For a moment, Corazon and Jasper stood together in silence. Then Corazon traced her fingers against her mother's tomb, her father's, and then Elenita's, closing her eyes as she savored the moment, a bittersweet smile on her lips.

"Sorry, Inang, Tatang, El. I haven't visited in a long time." Corazon says with remorse, as if she were talking to them in person, "But this will also be the last time I'm going to visit. I won't be returning here anymore. I'm sorry, Tatang and El, that you'll never know what happened to me. I'm sorry, Inang, for burdening you with the truth. I know it wasn't easy to bear it alone." She crouched before the tombs.
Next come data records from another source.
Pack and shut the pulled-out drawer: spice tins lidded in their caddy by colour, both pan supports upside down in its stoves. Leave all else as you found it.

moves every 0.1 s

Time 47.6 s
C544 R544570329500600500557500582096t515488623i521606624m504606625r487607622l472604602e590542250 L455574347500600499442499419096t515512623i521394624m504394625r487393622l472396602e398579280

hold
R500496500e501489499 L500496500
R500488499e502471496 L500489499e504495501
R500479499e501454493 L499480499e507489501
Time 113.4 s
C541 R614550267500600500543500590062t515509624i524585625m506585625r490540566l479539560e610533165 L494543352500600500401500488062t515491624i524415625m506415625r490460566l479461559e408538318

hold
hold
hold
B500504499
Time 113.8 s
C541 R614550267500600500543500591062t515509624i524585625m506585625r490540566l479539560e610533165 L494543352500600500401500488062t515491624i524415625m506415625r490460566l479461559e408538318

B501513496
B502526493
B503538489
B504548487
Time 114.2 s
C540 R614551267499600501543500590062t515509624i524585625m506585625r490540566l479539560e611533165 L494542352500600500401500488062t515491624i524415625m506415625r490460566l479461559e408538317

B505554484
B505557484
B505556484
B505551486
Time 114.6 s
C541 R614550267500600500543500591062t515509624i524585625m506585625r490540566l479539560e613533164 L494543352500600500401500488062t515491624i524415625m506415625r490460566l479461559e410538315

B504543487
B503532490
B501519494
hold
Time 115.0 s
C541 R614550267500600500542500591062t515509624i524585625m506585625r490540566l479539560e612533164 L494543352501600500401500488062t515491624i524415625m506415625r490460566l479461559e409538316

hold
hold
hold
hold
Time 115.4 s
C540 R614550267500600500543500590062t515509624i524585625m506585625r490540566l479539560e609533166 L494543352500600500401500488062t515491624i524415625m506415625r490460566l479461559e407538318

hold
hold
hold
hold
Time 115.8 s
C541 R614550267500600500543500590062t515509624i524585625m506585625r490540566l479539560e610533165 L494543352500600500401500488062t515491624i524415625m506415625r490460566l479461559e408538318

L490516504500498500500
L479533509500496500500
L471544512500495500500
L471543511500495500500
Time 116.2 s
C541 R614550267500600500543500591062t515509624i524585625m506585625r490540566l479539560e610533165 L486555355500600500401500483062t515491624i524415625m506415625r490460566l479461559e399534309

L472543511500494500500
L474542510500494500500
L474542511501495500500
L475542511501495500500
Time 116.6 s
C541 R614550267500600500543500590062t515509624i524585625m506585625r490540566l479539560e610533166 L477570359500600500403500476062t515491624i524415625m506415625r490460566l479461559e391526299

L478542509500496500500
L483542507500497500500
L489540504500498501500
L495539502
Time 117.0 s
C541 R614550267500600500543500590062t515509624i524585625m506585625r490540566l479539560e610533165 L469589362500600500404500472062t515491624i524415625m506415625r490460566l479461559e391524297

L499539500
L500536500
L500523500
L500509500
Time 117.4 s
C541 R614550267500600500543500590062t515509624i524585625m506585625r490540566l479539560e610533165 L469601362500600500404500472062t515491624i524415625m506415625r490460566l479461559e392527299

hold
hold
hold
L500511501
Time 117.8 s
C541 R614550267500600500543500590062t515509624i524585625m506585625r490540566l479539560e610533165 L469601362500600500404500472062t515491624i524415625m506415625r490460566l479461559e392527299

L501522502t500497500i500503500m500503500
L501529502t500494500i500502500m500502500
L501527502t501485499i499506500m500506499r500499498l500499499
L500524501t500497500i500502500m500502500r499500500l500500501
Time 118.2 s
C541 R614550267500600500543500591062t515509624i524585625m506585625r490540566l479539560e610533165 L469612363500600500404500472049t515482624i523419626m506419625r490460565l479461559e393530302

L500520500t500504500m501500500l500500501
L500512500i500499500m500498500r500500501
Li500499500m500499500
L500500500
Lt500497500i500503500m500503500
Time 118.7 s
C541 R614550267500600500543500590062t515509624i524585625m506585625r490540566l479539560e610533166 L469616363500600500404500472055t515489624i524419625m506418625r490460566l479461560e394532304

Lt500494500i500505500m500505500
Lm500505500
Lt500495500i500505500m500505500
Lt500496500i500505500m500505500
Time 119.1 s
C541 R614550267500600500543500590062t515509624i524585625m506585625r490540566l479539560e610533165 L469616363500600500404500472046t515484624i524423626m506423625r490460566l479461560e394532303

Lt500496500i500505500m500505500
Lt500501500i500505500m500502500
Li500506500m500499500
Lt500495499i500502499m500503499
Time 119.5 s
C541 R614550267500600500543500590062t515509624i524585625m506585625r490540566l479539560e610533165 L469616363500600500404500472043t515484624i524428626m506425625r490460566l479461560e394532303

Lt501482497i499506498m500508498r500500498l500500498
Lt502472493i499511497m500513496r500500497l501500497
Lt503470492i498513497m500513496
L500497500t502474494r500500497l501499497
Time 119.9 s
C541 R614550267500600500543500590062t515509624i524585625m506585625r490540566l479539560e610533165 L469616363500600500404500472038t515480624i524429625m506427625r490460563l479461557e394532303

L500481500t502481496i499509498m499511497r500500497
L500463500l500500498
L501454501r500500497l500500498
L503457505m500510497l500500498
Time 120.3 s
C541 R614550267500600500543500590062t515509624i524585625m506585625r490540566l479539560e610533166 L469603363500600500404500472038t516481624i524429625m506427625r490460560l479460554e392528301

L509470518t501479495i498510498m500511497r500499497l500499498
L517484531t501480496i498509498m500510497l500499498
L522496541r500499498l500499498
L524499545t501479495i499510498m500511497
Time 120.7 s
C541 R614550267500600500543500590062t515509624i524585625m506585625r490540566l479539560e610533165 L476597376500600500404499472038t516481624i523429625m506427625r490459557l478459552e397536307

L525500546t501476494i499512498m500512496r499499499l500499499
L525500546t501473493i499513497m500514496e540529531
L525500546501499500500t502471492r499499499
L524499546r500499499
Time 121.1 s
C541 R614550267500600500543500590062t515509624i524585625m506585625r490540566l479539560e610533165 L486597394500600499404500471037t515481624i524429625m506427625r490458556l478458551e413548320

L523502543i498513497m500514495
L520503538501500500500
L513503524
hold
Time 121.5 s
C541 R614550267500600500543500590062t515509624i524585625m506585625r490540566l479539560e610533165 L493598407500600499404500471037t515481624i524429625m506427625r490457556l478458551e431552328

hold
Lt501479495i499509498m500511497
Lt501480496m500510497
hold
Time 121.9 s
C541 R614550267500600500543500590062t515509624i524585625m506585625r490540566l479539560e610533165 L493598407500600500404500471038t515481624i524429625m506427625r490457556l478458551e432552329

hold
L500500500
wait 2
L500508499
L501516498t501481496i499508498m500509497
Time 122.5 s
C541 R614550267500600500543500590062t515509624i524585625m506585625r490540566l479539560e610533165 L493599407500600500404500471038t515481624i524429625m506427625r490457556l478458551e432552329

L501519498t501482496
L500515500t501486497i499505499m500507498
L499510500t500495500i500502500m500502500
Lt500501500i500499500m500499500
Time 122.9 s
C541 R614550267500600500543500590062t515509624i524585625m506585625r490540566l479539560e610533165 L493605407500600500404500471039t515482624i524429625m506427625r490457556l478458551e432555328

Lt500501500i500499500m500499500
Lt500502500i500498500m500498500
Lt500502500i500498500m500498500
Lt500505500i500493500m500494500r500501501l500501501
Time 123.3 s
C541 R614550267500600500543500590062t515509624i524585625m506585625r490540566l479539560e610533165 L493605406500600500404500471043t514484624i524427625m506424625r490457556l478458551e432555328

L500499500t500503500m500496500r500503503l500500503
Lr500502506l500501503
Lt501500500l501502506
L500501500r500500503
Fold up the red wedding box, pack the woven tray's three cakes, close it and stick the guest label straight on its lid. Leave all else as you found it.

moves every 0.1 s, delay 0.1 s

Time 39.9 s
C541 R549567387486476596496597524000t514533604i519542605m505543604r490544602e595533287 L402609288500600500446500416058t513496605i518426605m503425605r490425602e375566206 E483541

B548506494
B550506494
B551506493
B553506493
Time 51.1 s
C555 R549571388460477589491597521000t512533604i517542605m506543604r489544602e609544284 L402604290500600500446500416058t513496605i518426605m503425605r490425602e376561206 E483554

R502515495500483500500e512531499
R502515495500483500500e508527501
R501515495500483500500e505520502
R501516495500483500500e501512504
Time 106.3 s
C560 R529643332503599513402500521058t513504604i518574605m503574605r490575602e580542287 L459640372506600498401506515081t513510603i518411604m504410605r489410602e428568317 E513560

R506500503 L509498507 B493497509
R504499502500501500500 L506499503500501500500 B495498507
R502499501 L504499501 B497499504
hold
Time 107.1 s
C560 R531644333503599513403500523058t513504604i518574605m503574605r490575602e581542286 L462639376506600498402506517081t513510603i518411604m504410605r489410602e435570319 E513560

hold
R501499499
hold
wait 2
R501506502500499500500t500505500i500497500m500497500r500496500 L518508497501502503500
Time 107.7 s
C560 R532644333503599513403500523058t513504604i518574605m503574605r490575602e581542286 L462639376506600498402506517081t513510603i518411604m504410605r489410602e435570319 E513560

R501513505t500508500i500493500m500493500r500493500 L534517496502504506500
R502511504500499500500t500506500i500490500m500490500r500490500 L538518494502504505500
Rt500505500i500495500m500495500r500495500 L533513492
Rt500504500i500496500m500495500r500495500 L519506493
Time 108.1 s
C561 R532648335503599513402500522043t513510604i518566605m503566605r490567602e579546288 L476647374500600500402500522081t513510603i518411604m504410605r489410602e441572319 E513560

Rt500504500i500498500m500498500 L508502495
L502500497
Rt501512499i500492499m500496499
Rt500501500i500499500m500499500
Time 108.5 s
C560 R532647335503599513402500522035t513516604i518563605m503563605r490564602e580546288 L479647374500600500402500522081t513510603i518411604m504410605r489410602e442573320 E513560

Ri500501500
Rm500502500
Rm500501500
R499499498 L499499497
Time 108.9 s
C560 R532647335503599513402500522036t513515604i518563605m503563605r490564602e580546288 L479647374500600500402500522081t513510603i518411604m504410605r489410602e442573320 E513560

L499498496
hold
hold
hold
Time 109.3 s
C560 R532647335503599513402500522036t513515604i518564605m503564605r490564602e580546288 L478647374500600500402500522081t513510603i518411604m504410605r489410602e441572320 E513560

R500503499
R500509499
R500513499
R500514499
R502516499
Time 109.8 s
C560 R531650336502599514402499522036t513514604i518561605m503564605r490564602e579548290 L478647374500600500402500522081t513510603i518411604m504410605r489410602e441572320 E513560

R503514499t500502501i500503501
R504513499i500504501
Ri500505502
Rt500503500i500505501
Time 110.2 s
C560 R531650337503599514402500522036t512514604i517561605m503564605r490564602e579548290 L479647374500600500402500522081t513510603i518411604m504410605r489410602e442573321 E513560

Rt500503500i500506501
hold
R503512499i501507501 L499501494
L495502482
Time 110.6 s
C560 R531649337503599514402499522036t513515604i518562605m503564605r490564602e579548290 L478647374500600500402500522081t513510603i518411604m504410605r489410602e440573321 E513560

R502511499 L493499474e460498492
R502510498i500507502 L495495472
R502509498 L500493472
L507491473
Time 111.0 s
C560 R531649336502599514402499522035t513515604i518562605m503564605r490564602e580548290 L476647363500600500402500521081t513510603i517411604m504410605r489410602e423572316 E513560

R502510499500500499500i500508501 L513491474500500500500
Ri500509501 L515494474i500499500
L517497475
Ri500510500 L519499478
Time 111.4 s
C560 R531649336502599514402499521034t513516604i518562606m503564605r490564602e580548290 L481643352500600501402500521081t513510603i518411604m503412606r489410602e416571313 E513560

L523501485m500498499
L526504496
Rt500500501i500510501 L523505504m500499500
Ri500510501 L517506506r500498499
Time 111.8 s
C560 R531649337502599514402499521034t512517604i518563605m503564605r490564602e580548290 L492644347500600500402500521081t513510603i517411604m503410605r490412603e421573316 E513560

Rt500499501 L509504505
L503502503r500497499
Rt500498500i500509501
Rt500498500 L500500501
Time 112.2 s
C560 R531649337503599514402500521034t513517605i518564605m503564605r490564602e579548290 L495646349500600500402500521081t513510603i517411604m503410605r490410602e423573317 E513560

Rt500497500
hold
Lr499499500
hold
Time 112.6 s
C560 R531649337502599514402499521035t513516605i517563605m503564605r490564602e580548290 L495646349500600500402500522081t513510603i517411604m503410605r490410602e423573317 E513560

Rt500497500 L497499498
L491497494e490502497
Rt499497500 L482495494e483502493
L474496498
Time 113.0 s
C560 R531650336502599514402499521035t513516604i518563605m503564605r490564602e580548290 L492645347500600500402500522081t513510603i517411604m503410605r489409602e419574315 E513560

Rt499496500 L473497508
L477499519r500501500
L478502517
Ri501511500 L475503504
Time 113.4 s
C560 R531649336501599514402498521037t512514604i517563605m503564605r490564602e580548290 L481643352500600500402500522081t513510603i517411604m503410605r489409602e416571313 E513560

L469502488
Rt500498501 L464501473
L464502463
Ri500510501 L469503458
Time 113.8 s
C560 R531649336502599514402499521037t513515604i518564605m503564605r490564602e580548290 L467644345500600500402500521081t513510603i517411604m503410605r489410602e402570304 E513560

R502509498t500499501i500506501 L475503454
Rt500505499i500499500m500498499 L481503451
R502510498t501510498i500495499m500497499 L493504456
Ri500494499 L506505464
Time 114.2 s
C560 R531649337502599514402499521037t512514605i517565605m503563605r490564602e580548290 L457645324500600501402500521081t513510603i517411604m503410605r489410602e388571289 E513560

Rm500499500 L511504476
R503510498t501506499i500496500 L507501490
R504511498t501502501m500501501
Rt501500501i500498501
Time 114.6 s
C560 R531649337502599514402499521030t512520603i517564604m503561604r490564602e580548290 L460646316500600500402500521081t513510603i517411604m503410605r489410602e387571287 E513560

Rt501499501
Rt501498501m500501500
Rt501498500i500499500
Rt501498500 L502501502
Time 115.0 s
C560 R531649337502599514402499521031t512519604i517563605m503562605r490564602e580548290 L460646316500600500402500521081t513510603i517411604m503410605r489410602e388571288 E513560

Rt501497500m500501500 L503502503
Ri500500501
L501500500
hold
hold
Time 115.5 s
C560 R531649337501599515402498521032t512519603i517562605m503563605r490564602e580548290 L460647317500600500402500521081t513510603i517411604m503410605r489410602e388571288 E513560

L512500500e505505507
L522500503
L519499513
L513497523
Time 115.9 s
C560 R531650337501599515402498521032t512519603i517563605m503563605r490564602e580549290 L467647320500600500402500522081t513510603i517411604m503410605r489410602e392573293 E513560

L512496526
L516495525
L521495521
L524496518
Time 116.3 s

"Thank you for loving me enough to let me go to America because I wouldn't have found another reason to live if I stayed. I love you all with everything that I am." Corazon then looked towards Jasper, who sat on the wooden bench, waiting for her; he gave her a soft smile that he only reserved for her. She stood up and walked towards him, offering him a hand that he took without a thought.

With one last lingering glance over her shoulder, she grasped Jasper's hand and told him, "I'm ready to go home."